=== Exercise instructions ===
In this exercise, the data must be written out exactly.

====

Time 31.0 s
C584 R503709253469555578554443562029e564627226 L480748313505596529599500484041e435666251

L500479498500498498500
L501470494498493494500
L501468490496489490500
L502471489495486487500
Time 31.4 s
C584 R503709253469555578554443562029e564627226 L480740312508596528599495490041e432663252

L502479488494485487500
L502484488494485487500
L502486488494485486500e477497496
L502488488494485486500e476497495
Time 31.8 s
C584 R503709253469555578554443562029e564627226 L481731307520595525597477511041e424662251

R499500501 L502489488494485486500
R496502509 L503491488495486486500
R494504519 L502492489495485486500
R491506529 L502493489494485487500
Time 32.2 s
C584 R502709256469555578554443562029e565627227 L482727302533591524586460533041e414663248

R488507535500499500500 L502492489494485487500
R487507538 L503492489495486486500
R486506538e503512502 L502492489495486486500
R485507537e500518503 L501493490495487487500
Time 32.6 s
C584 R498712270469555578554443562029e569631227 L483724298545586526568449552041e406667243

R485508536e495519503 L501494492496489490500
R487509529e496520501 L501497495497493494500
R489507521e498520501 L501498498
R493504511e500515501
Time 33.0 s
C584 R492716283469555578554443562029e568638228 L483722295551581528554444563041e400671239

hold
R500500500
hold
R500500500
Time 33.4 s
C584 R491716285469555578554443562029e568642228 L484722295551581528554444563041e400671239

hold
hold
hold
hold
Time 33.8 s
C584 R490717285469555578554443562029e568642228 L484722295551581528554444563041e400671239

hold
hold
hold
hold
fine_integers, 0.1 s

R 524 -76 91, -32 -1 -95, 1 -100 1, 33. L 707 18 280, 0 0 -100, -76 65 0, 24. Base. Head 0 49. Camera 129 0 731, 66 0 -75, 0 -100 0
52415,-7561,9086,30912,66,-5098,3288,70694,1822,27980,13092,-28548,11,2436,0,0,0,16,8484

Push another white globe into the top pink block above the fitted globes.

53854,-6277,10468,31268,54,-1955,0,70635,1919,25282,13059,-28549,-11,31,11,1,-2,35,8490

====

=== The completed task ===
Time 31.0 s
C584 R503709253469555578554443562029e564627226 L480748313505596529599500484041e435666251

L500479498500498498500
L501470494498493494500
L501468490496489490500
L502471489495486487500
Time 31.4 s
C584 R503709253469555578554443562029e564627226 L480740312508596528599495490041e432663252

L502479488494485487500
L502484488494485487500
L502486488494485486500e477497496
L502488488494485486500e476497495
Time 31.8 s
C584 R503709253469555578554443562029e564627226 L481731307520595525597477511041e424662251

R499500501 L502489488494485486500
R496502509 L503491488495486486500
R494504519 L502492489495485486500
R491506529 L502493489494485487500
Time 32.2 s
C584 R502709256469555578554443562029e565627227 L482727302533591524586460533041e414663248

R488507535500499500500 L502492489494485487500
R487507538 L503492489495486486500
R486506538e503512502 L502492489495486486500
R485507537e500518503 L501493490495487487500
Time 32.6 s
C584 R498712270469555578554443562029e569631227 L483724298545586526568449552041e406667243

R485508536e495519503 L501494492496489490500
R487509529e496520501 L501497495497493494500
R489507521e498520501 L501498498
R493504511e500515501
Time 33.0 s
C584 R492716283469555578554443562029e568638228 L483722295551581528554444563041e400671239

hold
R500500500
hold
R500500500
Time 33.4 s
C584 R491716285469555578554443562029e568642228 L484722295551581528554444563041e400671239

hold
hold
hold
hold
Time 33.8 s
C584 R490717285469555578554443562029e568642228 L484722295551581528554444563041e400671239

hold
hold
hold
hold
fine_integers, 0.1 s

R 524 -76 91, -32 -1 -95, 1 -100 1, 33. L 707 18 280, 0 0 -100, -76 65 0, 24. Base. Head 0 49. Camera 129 0 731, 66 0 -75, 0 -100 0
52415,-7561,9086,30912,66,-5098,3288,70694,1822,27980,13092,-28548,11,2436,0,0,0,16,8484

Push another white globe into the top pink block above the fitted globes.

53854,-6277,10468,31268,54,-1955,0,70635,1919,25282,13059,-28549,-11,31,11,1,-2,35,8490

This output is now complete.